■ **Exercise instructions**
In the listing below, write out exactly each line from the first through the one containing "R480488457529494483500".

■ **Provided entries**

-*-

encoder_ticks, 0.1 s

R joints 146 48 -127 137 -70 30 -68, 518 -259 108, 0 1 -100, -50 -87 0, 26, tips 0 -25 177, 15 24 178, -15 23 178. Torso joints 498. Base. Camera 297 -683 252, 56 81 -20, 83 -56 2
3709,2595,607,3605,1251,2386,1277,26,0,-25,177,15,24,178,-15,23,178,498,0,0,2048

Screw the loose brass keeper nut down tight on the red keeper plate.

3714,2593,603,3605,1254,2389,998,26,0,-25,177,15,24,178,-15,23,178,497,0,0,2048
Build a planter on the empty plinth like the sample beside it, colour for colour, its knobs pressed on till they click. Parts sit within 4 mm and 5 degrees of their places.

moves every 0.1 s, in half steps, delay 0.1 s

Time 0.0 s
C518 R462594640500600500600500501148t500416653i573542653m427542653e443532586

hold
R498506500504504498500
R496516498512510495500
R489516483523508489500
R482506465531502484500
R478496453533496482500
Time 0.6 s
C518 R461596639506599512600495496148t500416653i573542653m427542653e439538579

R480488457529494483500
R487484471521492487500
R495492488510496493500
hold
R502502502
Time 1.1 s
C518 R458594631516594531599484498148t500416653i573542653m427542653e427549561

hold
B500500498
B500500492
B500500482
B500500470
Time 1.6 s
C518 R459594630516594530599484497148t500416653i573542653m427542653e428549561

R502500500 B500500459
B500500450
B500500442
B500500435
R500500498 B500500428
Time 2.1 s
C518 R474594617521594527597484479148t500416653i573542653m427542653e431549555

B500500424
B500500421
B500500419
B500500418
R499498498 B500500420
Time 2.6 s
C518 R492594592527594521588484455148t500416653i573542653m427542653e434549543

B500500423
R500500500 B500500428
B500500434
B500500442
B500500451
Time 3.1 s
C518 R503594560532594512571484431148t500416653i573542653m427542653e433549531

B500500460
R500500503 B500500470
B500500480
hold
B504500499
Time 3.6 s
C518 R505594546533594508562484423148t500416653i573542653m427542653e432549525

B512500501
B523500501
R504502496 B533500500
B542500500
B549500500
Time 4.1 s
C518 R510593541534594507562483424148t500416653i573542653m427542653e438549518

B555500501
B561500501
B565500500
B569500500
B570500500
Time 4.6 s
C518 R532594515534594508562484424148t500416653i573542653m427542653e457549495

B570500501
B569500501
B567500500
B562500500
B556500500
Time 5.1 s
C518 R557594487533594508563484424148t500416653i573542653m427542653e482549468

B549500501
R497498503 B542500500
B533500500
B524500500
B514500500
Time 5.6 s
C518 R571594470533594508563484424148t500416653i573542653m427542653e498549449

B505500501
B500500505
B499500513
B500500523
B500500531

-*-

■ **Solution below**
encoder_ticks, 0.1 s

R joints 146 48 -127 137 -70 30 -68, 518 -259 108, 0 1 -100, -50 -87 0, 26, tips 0 -25 177, 15 24 178, -15 23 178. Torso joints 498. Base. Camera 297 -683 252, 56 81 -20, 83 -56 2
3709,2595,607,3605,1251,2386,1277,26,0,-25,177,15,24,178,-15,23,178,498,0,0,2048

Screw the loose brass keeper nut down tight on the red keeper plate.

3714,2593,603,3605,1254,2389,998,26,0,-25,177,15,24,178,-15,23,178,497,0,0,2048
Build a planter on the empty plinth like the sample beside it, colour for colour, its knobs pressed on till they click. Parts sit within 4 mm and 5 degrees of their places.

moves every 0.1 s, in half steps, delay 0.1 s

Time 0.0 s
C518 R462594640500600500600500501148t500416653i573542653m427542653e443532586

hold
R498506500504504498500
R496516498512510495500
R489516483523508489500
R482506465531502484500
R478496453533496482500
Time 0.6 s
C518 R461596639506599512600495496148t500416653i573542653m427542653e439538579

R480488457529494483500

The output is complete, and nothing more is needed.